November 8, 2011
The so-called Volcker Rule, which severely restricts proprietary trading by banks and their affiliates, should not be permitted to be watered down by lobbyists in the rule-making process. Arguments that suggest it is not feasible to distinguish proprietary trades from agency trades flies in the face of a significant fact that conveniently goes overlooked, i.e. that every CFO on Wall Street has been able to make just such a distinction for decades. That they can make such a distinction is important, because there are important tax and other consequences to the firm for not making it.
It has been argued that the Volcker Rule will make our financial services industry less competitive with those of foreign countries. Not so. Proprietary trading activities will simply migrate to broker-dealers, hedge funds and other institutions. No doubt, banks will lose a significant source of revenue; but they have demonstrated what happens when banks, critical to the national security of the nation, are turned into hedge funds, engaging in wild and heavy speculation while ignoring the primary missions for which they have been granted charters. Despite what some think, proprietary trading must be understood to mean, as well, buying and holding speculative risk assets, even if the holding period is months or years. Speculation does not mean, simply, day trading, as some suggest. Citigroup's exposures to mortgage-backed CDOs, which were massive, makes this point quite well.

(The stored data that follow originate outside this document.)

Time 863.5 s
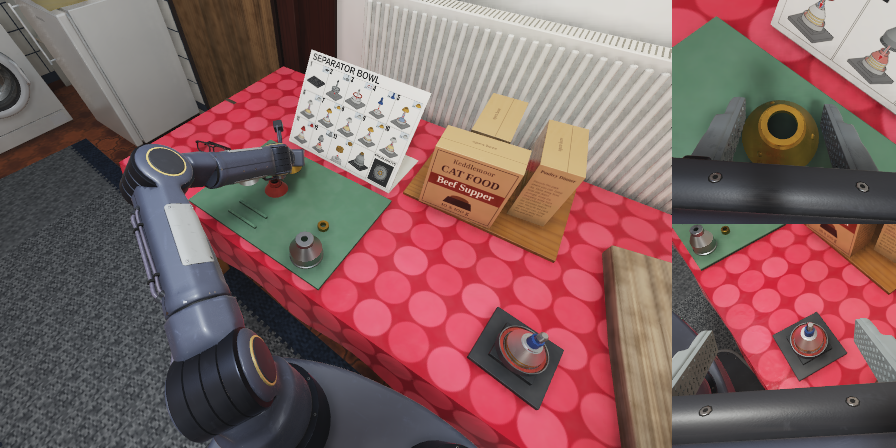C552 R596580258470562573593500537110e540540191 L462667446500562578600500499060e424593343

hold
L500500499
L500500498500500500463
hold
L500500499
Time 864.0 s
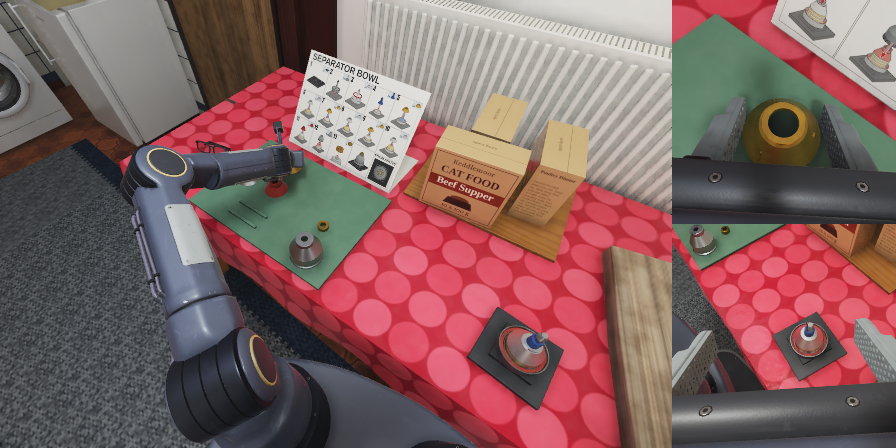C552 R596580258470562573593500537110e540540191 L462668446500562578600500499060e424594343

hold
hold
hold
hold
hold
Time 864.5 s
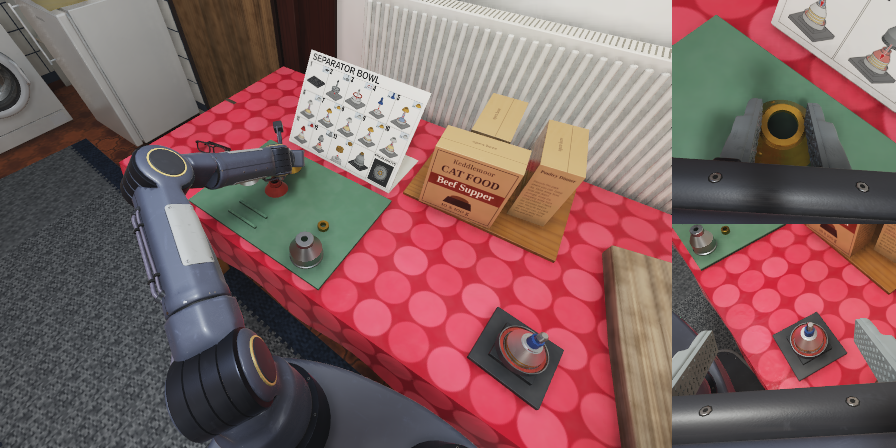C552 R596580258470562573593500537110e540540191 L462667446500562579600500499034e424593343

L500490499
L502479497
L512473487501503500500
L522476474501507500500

What is clear now is that banks should be banks, however uninteresting that activity is thought to be in the minds of some banking executives. Notwithstanding the creative arguments put forward by lobbyists, and those heavily influenced by them, to the effect that the economic sky will fall if the Volcker Rule is implemented as intended, rulemaking must go forward in a manner that recalls the true concern of Dodd-Frank -- national security.